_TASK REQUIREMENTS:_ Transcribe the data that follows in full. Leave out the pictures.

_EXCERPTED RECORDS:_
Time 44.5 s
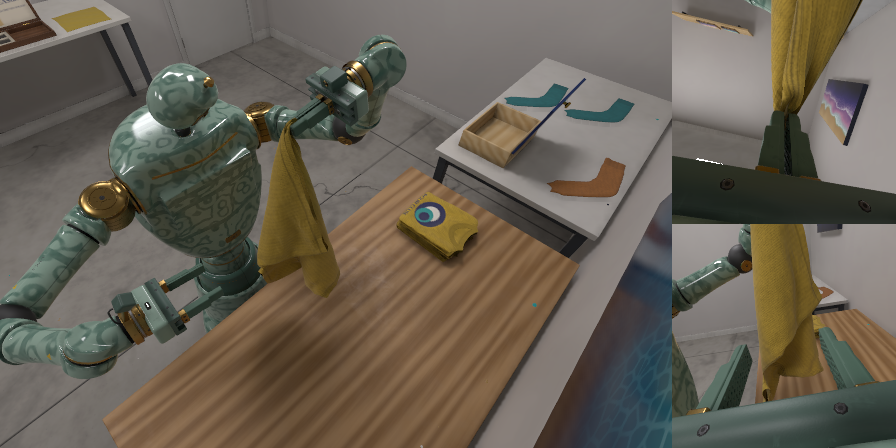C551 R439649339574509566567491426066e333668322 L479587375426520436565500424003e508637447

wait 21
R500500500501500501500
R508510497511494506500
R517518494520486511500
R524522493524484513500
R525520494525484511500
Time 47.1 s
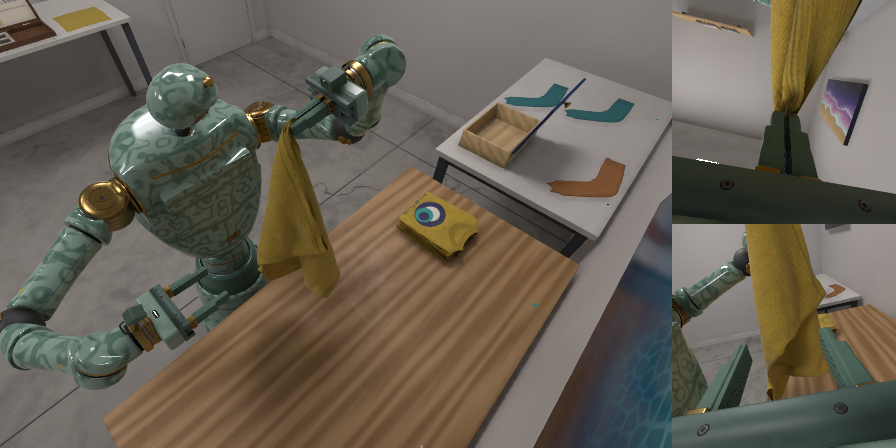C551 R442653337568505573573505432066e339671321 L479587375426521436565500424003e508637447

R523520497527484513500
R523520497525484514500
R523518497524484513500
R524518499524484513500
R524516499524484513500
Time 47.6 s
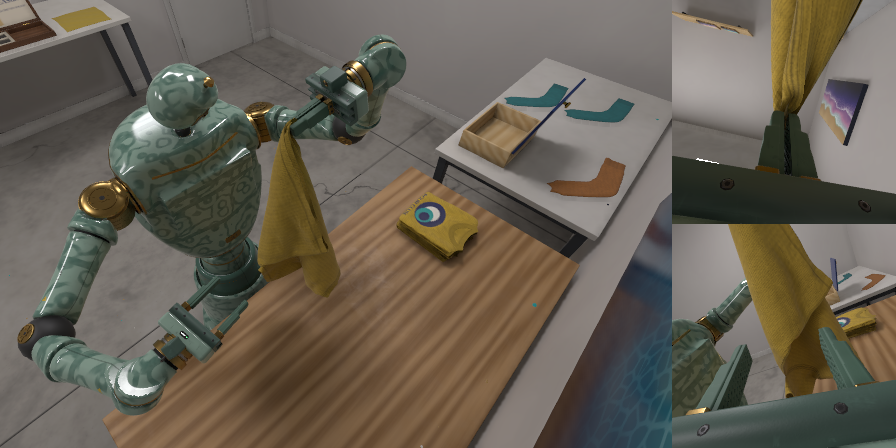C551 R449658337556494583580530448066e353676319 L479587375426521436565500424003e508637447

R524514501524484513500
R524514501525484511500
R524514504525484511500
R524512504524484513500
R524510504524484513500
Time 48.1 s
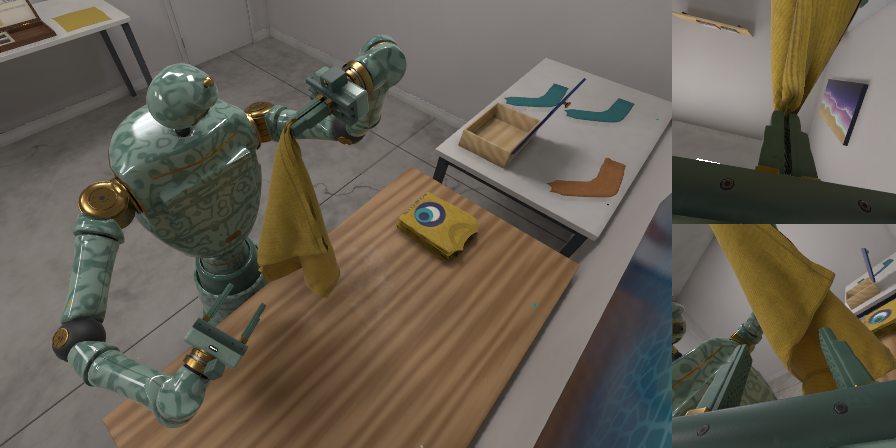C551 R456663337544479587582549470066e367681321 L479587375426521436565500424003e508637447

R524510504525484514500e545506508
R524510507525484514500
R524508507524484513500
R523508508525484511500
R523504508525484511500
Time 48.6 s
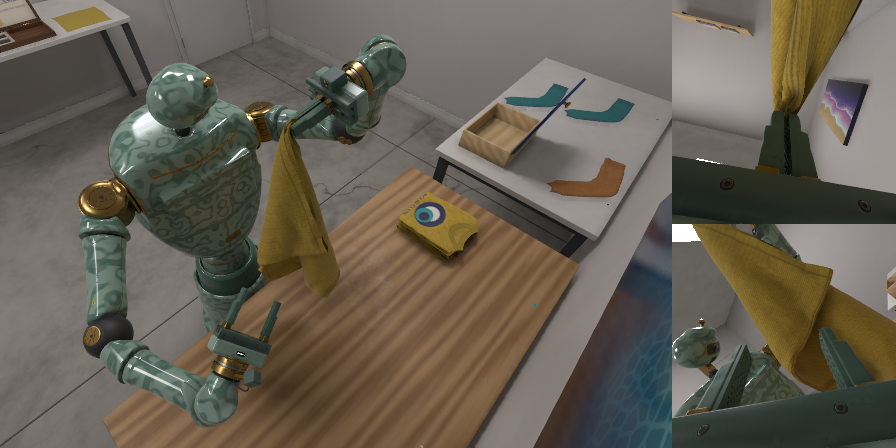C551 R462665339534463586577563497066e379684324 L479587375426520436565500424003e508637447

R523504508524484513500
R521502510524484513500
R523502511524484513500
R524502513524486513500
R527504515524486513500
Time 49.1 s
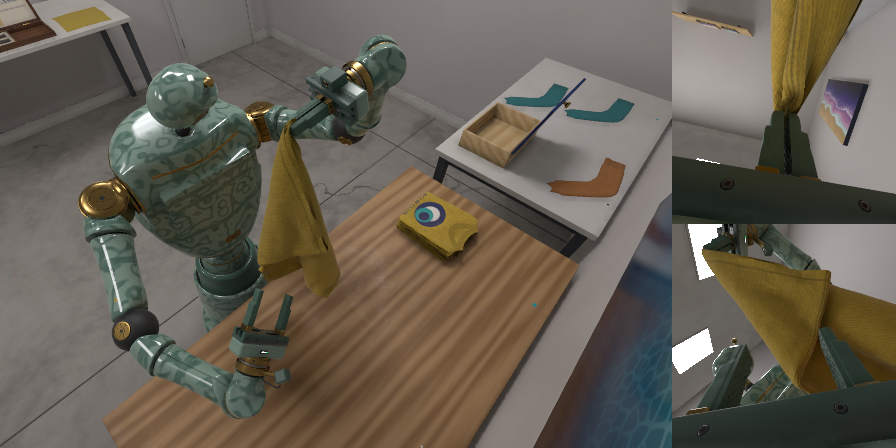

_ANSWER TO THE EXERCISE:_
Time 44.5 s
C551 R439649339574509566567491426066e333668322 L479587375426520436565500424003e508637447

wait 21
R500500500501500501500
R508510497511494506500
R517518494520486511500
R524522493524484513500
R525520494525484511500
Time 47.1 s
C551 R442653337568505573573505432066e339671321 L479587375426521436565500424003e508637447

R523520497527484513500
R523520497525484514500
R523518497524484513500
R524518499524484513500
R524516499524484513500
Time 47.6 s
C551 R449658337556494583580530448066e353676319 L479587375426521436565500424003e508637447

R524514501524484513500
R524514501525484511500
R524514504525484511500
R524512504524484513500
R524510504524484513500
Time 48.1 s
C551 R456663337544479587582549470066e367681321 L479587375426521436565500424003e508637447

R524510504525484514500e545506508
R524510507525484514500
R524508507524484513500
R523508508525484511500
R523504508525484511500
Time 48.6 s
C551 R462665339534463586577563497066e379684324 L479587375426520436565500424003e508637447

R523504508524484513500
R521502510524484513500
R523502511524484513500
R524502513524486513500
R527504515524486513500
Time 49.1 s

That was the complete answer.